L’ex parlamentare è stato interrogato per oltre due ore dal gip, respingendo tutte le accuse. Secondo l’accusa, Caputo avrebbe “attivato una serie di meccanismi volti a trarre in inganno l’elettorato”.

”In particolare – dicono i pm – sia i manifesti elettorali che i volantini distribuiti recitavano solo il cognome del candidato “Caputo” (omettendo qualsiasi fotografia) e, nella lista, Mario Caputo aveva fatto aggiungere il proprio falso appellativo “detto Salvino”, con il quale era invece conosciuto l’incandidabile fratello Salvatore”. L’inchiesta è coordinata dal Procuratore capo di Termini Imerese Ambrogio Cartosio.

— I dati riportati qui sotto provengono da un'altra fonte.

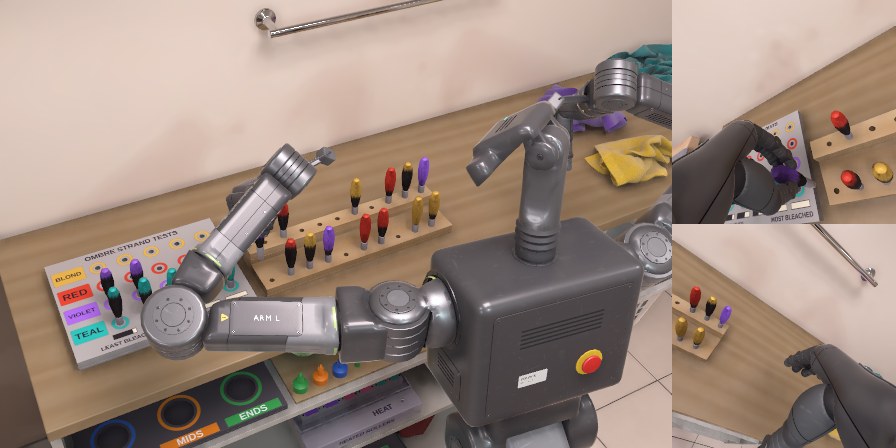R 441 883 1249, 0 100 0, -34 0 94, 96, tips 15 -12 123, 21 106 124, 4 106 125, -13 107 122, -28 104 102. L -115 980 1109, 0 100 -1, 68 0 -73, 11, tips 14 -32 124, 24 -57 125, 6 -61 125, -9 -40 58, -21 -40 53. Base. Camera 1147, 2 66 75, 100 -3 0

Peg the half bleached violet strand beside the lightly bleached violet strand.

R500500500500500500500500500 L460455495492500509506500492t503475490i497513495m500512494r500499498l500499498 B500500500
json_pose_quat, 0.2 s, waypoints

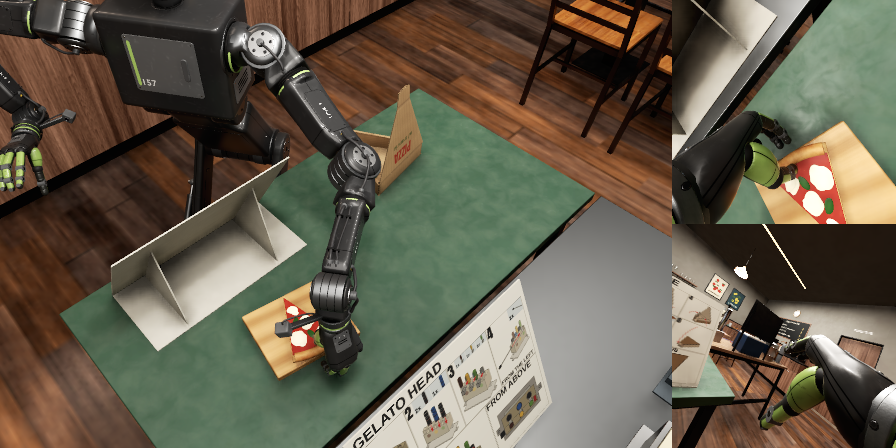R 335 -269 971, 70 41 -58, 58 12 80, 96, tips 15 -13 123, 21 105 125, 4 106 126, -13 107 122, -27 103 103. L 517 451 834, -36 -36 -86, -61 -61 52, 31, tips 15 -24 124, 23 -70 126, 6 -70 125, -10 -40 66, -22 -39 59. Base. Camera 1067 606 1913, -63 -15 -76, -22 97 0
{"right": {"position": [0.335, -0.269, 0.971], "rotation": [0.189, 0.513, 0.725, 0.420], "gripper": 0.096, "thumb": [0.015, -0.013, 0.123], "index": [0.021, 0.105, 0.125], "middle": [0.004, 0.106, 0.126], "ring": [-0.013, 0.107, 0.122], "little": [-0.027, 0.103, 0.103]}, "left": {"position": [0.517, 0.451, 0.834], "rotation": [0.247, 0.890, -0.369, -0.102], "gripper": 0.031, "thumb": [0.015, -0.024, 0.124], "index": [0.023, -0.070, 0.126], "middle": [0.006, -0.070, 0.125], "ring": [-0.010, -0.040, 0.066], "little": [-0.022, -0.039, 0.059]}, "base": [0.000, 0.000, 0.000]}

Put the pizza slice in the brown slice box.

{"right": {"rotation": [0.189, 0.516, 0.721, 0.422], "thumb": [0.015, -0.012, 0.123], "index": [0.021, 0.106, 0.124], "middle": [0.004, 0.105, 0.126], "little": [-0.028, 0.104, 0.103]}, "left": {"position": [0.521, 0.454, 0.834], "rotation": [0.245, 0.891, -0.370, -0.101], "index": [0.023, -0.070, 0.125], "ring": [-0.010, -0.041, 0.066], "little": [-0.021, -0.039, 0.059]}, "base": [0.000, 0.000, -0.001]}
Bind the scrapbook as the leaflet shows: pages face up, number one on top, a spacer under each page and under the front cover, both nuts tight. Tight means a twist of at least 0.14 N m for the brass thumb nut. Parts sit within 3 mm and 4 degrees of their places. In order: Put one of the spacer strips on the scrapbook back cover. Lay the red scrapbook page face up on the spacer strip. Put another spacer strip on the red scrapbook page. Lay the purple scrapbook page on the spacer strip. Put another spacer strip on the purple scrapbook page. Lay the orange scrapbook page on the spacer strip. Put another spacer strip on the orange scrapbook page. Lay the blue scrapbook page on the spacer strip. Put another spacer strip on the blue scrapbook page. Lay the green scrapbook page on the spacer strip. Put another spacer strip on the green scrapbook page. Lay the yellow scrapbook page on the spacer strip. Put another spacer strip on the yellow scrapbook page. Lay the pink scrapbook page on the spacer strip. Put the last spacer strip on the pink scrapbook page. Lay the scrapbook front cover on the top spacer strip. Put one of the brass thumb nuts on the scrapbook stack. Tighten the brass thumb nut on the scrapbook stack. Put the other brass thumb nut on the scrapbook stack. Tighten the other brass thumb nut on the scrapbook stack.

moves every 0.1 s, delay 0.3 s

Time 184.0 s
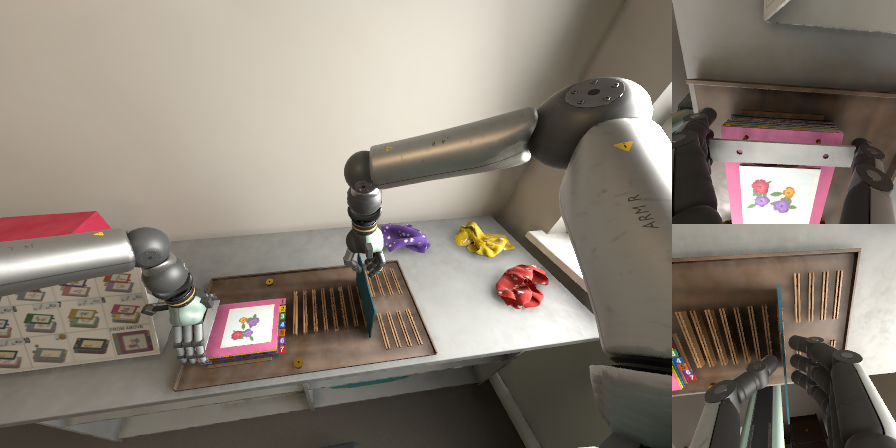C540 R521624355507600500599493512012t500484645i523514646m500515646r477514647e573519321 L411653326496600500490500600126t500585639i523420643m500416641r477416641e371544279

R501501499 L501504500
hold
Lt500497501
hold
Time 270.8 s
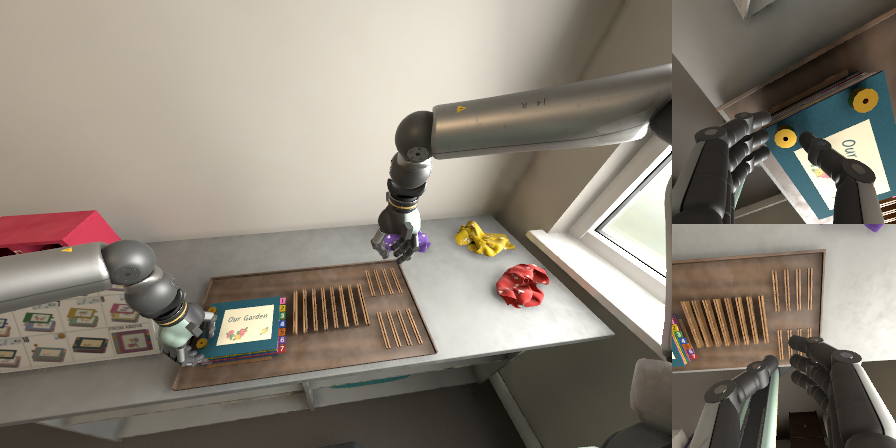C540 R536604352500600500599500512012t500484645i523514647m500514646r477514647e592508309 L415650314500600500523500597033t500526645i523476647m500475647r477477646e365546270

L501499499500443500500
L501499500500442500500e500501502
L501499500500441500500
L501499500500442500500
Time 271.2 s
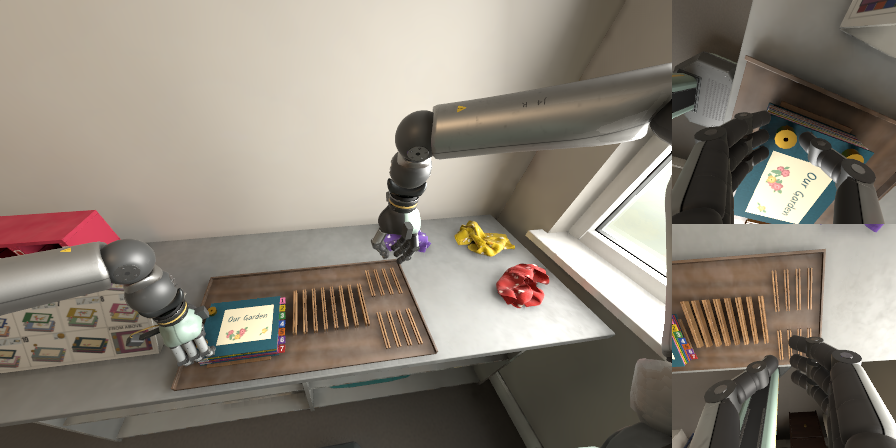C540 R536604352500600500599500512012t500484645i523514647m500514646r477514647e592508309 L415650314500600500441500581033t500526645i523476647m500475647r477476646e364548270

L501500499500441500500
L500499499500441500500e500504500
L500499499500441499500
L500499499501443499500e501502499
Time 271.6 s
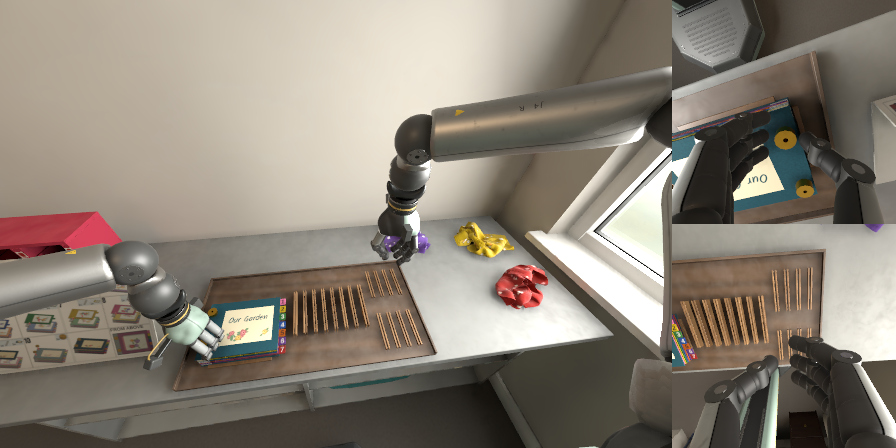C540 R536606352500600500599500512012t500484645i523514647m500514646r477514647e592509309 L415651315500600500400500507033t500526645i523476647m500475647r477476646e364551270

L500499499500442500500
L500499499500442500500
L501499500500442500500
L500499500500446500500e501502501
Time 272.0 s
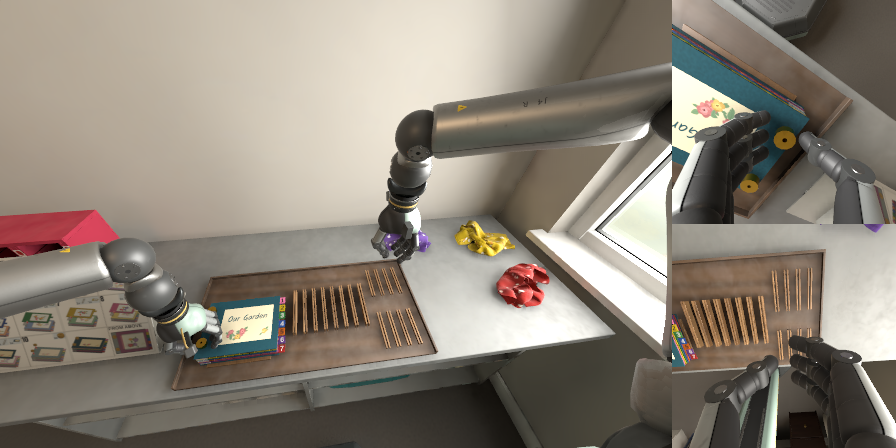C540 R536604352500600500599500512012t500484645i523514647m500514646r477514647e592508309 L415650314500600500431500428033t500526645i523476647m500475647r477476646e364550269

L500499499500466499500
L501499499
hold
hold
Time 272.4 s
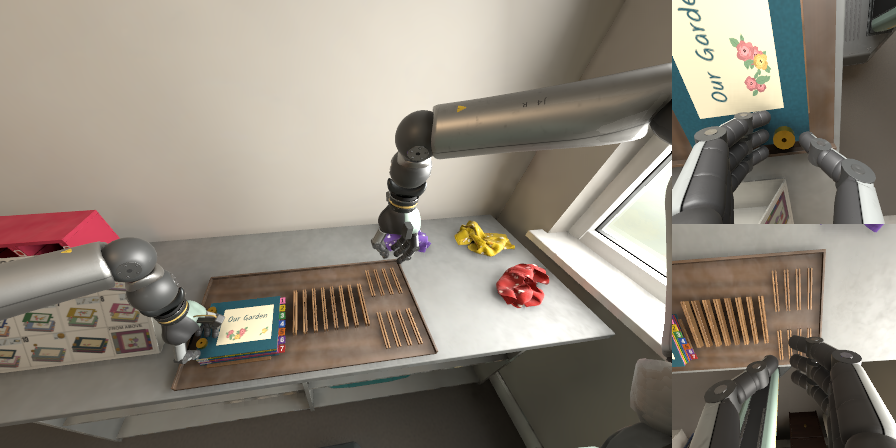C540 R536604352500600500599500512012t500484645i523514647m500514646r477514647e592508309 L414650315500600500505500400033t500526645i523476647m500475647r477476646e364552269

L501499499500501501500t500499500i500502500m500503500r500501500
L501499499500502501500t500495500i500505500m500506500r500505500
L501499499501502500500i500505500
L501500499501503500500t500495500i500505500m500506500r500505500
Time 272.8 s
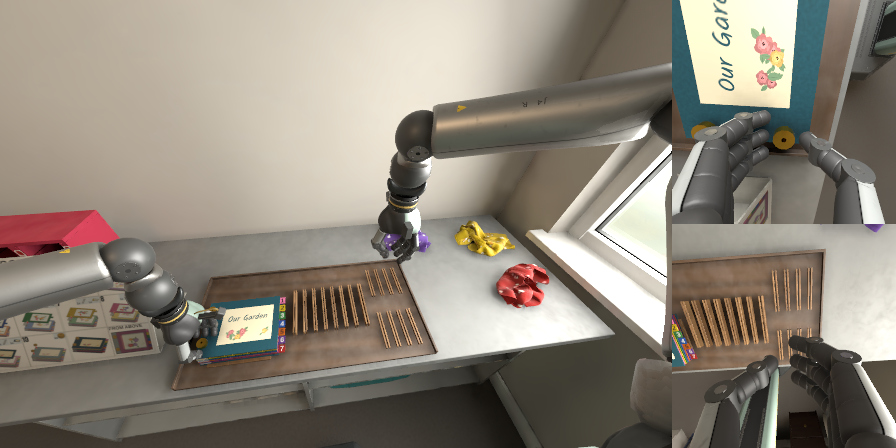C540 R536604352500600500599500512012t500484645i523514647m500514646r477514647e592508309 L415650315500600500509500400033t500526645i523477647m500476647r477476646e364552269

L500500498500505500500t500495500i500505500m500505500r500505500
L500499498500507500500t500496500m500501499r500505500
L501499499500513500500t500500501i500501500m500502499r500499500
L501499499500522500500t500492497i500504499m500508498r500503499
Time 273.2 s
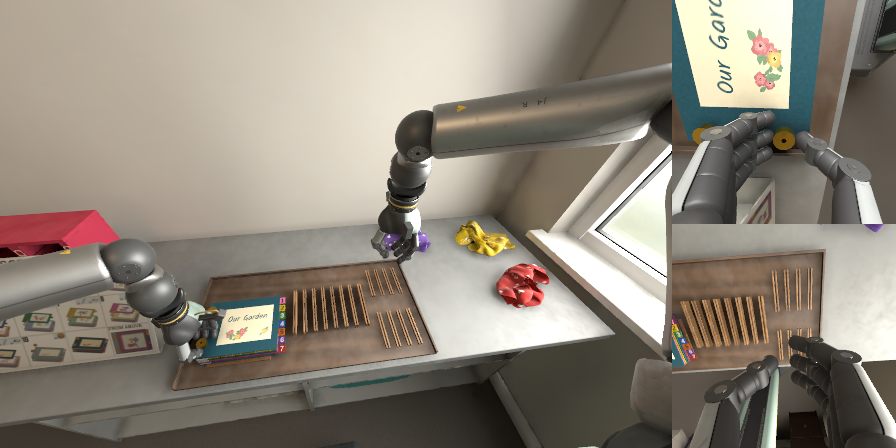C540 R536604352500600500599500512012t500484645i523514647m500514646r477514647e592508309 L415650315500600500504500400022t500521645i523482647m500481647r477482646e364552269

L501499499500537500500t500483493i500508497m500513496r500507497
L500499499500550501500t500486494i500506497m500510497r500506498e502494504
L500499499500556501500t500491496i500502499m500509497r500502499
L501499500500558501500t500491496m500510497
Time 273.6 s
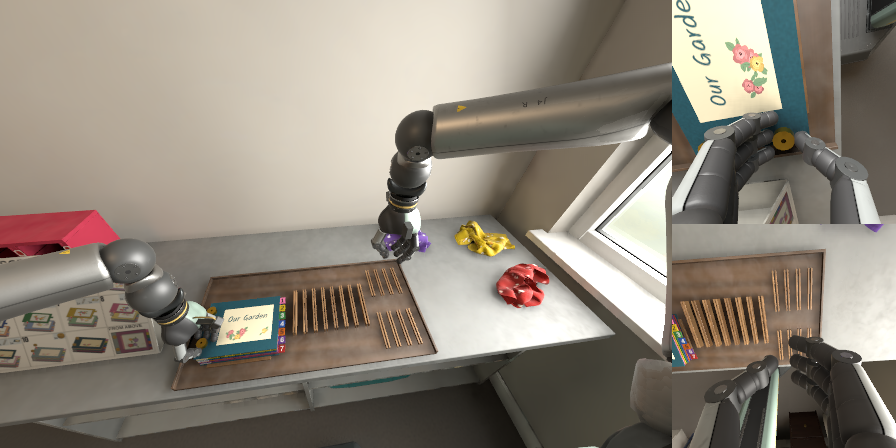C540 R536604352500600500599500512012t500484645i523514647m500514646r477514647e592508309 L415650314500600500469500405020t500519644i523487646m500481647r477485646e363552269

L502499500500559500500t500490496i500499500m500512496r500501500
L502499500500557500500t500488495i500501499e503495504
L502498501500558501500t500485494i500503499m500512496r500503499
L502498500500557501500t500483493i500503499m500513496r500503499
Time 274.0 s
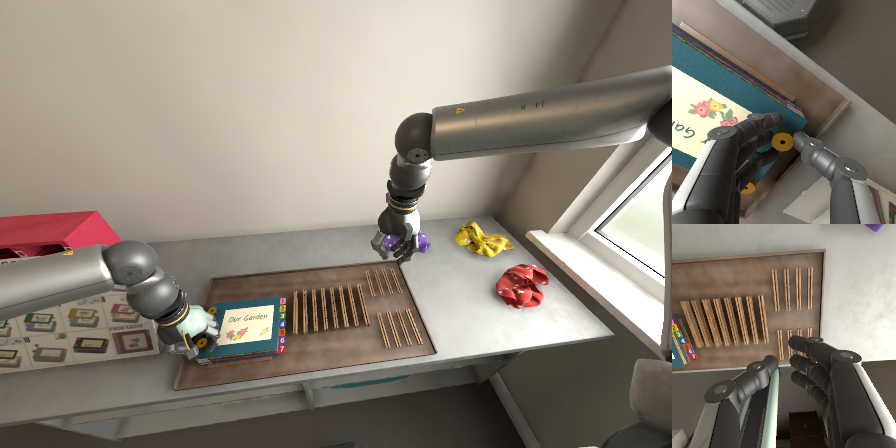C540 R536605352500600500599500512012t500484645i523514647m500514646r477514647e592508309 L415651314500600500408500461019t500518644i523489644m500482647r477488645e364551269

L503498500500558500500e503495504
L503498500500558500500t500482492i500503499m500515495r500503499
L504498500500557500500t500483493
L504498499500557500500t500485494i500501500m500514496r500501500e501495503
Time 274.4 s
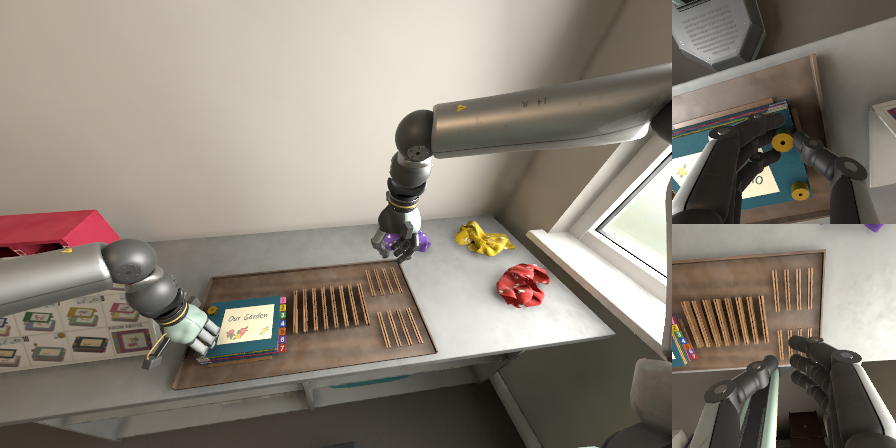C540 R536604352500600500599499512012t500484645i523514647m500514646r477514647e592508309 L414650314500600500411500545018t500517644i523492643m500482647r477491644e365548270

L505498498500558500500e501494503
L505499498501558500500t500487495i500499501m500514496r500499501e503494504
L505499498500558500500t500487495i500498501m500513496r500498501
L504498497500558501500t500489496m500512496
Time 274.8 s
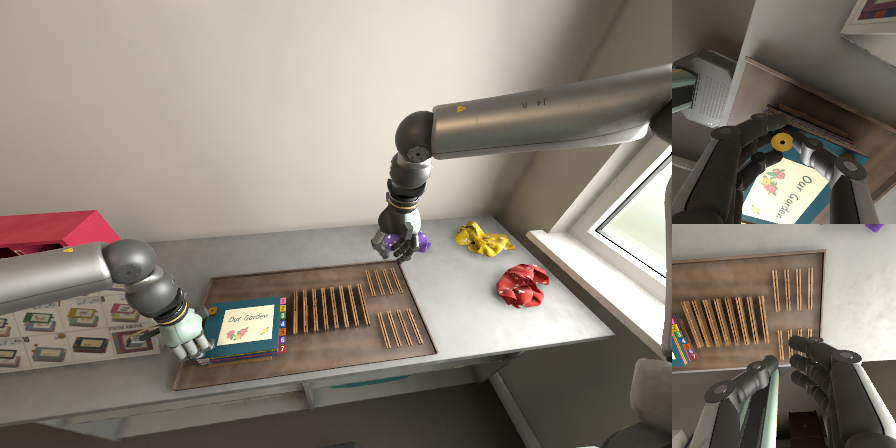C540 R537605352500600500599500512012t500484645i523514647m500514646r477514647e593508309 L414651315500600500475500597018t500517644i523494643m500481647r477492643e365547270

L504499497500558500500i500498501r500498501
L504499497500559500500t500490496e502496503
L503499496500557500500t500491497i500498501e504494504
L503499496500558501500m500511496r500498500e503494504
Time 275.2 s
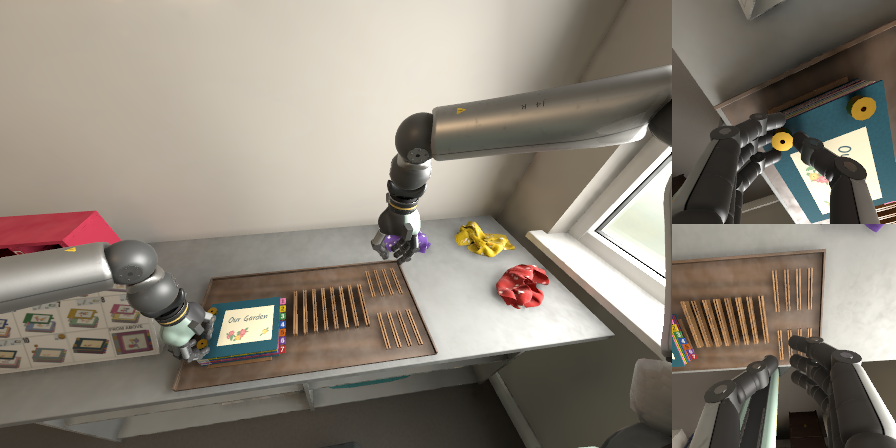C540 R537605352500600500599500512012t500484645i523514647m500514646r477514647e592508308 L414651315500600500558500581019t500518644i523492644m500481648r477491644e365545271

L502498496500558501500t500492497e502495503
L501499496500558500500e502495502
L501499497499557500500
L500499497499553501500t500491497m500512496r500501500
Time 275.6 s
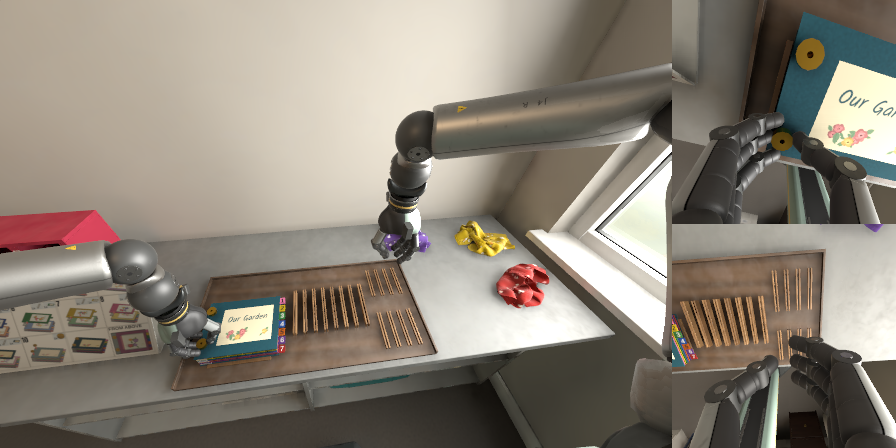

I fratelli Caputo, secondo gli investigatori, avrebbero indotto con l’inganno gli elettori all’esercizio del loro diritto politico. In particolare, avrebbero fatto in modo che, a fronte della candidatura all’Ars di Mario, gli elettori pensassero che il proprio voto servisse a sostenere la candidatura del fratello Salvino, più noto, politico di lungo corso ma che era però incandidabile ai sensi della Legge Severino.

Salvino Caputo, difeso dagli avvocato Raffaele Bonsignore e Francesca Fucaloro, ha spiegato al gip di avere ricevuto “pressioni” dai leader del partito Noi con Salvini per candidare un parente.

“Dopo la notizia della mia incandidabilità – dice ai giudici – ho vissuto un momento di smarrimento. Così, è nata l’idea di scrivere il nome “detto Salvino” sul facsimile, ma ho sempre fatto campagna elettorale dicendo che il candidato era mio fratello”. E per avvalorare questa tesi i legali hanno presentato al gip materiale fotografico e video, in cui si vede Caputo che fa i comizi dicendo agli elettori di votare per il fratello Mario. Ha parlato anche del deputato Alessandro Pagano, per il quale la Procura ha chiesto l”utilizzo delle intercettazioni telefoniche, dicendo che il parlamentare leghista gli ha chiesto di candidare un parente “per non disperdere il pacchetto di voti”. Proprio come emerge da una intercettazione telefonica tra i due.

Anche il fratello, Mario Caputo, si è difeso davanti al gip, e respingendo ogni accusa. “Ho fatto scrivere “detto Salvino” – ha detto al magistrato – perché alle elezioni amministrative di Monreale non fui eletto per pochissimi voti e diversi voti furono annullati perché gli elettori avevano scritto “Salvino Caputo” e non “Mario Caputo”. Anche qui i suoi legali, gli avvocato Raffaele Bonsignore e Francesca Fucaloro, hanno prodotto dei video e delle foto, oltre la fattura dei facsimile su cui si leggeva il nome “Mario Caputo” e non “Salvino”.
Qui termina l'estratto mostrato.